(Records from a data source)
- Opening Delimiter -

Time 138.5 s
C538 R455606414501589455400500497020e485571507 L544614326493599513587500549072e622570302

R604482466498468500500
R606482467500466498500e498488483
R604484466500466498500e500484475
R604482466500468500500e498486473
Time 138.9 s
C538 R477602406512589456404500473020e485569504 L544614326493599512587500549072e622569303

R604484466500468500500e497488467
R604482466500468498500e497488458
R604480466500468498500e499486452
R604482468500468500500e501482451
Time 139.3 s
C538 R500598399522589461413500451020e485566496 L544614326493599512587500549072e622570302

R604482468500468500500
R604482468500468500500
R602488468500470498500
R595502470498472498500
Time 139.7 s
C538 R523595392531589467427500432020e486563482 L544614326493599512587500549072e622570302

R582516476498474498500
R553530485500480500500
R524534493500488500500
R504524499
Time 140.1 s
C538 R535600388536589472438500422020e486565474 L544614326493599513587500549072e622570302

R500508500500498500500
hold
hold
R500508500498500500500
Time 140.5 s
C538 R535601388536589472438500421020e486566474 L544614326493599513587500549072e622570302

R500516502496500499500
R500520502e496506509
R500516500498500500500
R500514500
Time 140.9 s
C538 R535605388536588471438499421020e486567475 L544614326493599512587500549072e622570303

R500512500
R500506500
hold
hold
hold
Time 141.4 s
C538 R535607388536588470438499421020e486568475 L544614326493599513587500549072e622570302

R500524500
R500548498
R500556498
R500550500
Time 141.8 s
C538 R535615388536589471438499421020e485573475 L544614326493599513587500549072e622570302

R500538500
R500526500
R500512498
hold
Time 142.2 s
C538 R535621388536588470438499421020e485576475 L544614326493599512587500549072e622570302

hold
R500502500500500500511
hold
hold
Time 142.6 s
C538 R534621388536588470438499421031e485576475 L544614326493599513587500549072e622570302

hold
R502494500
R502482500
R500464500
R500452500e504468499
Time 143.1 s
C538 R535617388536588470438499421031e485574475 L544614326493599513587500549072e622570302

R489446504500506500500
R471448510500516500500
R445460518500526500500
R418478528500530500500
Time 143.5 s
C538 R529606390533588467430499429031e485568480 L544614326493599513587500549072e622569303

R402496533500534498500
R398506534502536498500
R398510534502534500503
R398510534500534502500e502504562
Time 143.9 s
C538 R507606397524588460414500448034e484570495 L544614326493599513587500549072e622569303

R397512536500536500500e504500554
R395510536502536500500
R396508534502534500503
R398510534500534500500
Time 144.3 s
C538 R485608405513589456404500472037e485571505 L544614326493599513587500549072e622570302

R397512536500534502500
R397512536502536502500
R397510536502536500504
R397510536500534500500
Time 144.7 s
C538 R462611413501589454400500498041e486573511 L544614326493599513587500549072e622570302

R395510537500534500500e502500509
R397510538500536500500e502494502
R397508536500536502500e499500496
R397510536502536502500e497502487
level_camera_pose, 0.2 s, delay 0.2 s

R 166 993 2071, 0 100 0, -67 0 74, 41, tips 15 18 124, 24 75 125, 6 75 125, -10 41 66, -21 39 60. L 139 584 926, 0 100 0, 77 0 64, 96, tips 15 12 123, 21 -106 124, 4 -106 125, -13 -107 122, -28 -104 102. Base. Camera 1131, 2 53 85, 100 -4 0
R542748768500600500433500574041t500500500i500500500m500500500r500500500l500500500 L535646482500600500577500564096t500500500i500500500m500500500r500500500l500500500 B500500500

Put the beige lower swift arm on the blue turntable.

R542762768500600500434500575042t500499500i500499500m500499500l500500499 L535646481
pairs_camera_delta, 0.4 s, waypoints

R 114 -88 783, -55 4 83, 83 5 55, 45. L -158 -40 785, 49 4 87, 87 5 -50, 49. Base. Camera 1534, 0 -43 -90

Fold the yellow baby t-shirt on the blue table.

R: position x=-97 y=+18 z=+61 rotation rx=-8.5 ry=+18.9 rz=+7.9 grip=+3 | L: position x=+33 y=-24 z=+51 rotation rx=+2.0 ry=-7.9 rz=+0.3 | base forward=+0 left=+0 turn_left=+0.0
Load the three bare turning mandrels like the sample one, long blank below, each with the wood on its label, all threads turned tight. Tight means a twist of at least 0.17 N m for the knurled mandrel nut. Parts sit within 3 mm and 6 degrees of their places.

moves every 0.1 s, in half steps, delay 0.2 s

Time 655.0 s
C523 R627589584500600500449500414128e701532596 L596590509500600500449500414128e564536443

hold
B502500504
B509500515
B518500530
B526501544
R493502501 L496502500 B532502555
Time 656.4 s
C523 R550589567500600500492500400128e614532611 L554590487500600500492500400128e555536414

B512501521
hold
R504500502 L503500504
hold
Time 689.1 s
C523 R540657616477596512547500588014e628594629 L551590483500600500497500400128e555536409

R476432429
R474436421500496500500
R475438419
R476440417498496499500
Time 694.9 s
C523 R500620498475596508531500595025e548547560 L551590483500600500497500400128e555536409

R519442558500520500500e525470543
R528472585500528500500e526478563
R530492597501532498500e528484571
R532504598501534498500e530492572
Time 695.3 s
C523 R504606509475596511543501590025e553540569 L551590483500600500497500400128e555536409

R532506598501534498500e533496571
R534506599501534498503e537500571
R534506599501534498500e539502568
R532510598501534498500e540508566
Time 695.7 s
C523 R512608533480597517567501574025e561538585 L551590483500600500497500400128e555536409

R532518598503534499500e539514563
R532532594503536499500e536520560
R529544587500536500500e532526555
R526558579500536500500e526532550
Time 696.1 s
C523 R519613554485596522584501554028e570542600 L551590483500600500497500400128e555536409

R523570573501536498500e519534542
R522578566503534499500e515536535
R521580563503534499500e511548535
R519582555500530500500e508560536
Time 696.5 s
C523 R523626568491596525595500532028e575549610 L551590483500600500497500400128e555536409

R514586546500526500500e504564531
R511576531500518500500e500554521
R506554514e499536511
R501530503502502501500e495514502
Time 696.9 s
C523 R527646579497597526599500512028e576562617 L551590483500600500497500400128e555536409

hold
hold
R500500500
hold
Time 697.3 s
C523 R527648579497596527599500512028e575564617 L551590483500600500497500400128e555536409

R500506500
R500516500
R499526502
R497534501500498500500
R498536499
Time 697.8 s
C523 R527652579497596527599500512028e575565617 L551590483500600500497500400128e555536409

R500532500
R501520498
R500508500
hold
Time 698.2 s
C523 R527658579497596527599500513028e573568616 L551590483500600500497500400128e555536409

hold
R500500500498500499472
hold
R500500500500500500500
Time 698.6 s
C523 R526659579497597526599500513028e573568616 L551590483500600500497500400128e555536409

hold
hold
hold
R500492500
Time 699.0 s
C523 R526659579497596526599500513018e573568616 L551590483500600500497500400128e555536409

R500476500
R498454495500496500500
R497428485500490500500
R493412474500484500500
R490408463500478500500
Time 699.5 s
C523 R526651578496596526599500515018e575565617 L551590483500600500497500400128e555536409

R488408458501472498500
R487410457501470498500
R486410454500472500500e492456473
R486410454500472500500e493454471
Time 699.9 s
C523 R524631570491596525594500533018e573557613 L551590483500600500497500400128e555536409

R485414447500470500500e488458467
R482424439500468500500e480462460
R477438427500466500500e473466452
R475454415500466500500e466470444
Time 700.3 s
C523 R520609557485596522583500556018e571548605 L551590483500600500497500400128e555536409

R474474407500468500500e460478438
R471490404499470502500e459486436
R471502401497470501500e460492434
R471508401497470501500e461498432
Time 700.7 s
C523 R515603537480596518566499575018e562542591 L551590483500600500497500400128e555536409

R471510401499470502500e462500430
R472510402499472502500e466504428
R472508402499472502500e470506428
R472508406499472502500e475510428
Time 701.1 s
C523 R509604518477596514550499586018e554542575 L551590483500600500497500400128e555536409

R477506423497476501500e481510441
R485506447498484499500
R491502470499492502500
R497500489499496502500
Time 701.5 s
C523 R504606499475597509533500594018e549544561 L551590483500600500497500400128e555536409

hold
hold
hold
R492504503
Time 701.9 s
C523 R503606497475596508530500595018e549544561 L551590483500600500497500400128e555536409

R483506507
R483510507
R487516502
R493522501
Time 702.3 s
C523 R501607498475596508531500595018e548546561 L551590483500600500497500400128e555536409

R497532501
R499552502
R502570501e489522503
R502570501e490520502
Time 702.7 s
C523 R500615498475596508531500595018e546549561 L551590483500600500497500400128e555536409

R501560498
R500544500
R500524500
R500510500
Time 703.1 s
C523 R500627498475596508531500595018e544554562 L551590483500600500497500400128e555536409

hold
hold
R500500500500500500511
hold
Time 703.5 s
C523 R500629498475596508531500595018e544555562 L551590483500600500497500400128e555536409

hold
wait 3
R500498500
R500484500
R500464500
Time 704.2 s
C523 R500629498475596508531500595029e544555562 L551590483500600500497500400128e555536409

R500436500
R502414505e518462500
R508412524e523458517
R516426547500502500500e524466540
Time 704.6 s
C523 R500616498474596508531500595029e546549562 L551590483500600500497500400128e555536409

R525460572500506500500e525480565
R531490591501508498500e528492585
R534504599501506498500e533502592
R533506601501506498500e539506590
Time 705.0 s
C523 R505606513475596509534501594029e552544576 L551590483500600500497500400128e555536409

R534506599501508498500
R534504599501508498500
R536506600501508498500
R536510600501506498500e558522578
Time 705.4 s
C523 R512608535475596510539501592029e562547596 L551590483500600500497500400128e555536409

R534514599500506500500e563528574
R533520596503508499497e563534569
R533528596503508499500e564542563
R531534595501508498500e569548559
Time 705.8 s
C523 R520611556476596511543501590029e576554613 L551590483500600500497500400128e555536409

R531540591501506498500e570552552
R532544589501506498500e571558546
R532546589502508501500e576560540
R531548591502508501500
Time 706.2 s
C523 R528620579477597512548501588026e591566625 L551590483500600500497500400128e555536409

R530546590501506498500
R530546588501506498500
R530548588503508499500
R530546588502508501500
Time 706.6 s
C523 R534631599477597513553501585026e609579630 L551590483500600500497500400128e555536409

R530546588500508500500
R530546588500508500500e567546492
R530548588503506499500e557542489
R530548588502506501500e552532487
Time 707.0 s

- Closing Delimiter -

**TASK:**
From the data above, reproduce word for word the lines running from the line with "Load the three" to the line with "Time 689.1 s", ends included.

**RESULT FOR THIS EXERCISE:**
Load the three bare turning mandrels like the sample one, long blank below, each with the wood on its label, all threads turned tight. Tight means a twist of at least 0.17 N m for the knurled mandrel nut. Parts sit within 3 mm and 6 degrees of their places.

moves every 0.1 s, in half steps, delay 0.2 s

Time 655.0 s
C523 R627589584500600500449500414128e701532596 L596590509500600500449500414128e564536443

hold
B502500504
B509500515
B518500530
B526501544
R493502501 L496502500 B532502555
Time 656.4 s
C523 R550589567500600500492500400128e614532611 L554590487500600500492500400128e555536414

B512501521
hold
R504500502 L503500504
hold
Time 689.1 s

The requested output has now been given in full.